Hiding likes— Why Now?
Between January and June of 2019, Trust Insights, a marketing data firm, analyzed over 1.4 million Instagram posts. And it found that engagement has dropped. Users are posting on their grids less often, and often even deleting posts that don’t get enough likes. And that’s trouble for the photo-sharing app. MySpace will forever stand as a reminder that social media platforms don’t last forever. People will move on to the next big thing. Instagram has increasingly become a place for perfectly curated images,
cheesy captions, and people constantly promoting products. If Instagram can’t get ordinary users to go back to posting things they care about, it could potentially lead to the app’s downfall.
So let’s chat about how vanity metrics play into this. “Vanity metrics are metrics that make you look good to others but do not help you understand your own performance in a way that informs future strategies.” For example, when a user has 10,000 followers, but only gets 40 likes per image (well below the 1-3.5% average/good Instagram engagement rate.) That 10,000 number is not an indicator of the engagement of the followers of that page. So if a brand was looking at working with that account, and only looked at the “followers” metric, they wouldn’t have made a wise investment in working with that influencer.
If Instagram removes the vanity metrics, could that actually improve things for brands looking to work with influencers?
Influencers and how they may continue to work with brands
While some praised Instagram for their move to reduce the “high stakes” feeling users are experiencing when they post photos, others, particularly influencers, were immediately concerned with what that would mean for their businesses. Making them even more concerned, Mosseri said in an interview shortly after the announcement “We will make decisions that hurt the business if they help people’s wellbeing and health.” Which sounds admirable. But is the mental health of their users really the top priority of a massive company like Facebook? Maybe not.
Every week, millions of dollars pass from brands to influencers. And Instagram isn’t getting a cut of that. CNN, CNBC, and dozens of other sites have questioned if that isn’t the real motivation behind the change.
With likes no longer visible, brands can’t actually see how popular an influencer’s posts actually are. Sure, the influencer could send their metrics to the brand, but those could easily be doctored to look better. Could Instagram be setting itself up to be the necessary middle man? Perhaps, once likes are removed, Instagram will move to add a feature allowing brands to pay for verified stats of influencers. Or add a paid feature to connect brands and influencers to each other.
Sure, that might sound cynical, but as one CNN writer put it, “Facebook has been so hesitant [about many changes in favor of profit] that it seems an odd [about-face] for it to suddenly sacrifice profit for happiness. It’s not too big a stretch to imagine there’s more going on here than the (long overdue) moral awakening of social media.”
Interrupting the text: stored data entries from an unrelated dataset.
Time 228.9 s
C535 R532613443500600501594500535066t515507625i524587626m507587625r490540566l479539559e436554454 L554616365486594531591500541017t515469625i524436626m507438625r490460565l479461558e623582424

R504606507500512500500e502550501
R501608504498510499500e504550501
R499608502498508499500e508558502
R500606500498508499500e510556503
This could be a positive change for businesses
Despite the skepticism surrounding hiding likes, these changes actually might be the best thing Instagram could do for a business. If visible likes are removed, business owners will be able to focus on engagement that will lead to more customers. Engagement that gets people actually talking, like comments, DMs, shares, and saves. People who are willing to genuinely engage are more likely to buy, so this change has the potential to be great for businesses. And whether or not it’s the cause for change, the removal of like views to individual users are likely to be a positive change as well.
Mosseri has returned to this over and over again. By hiding likes,“The idea is to try and depressurize Instagram, to make it less of a competition, give people more space to focus on connecting with the people they love and the things that inspire them.” And even if that’s not the actual motivator behind the change, the average user may still benefit as a result.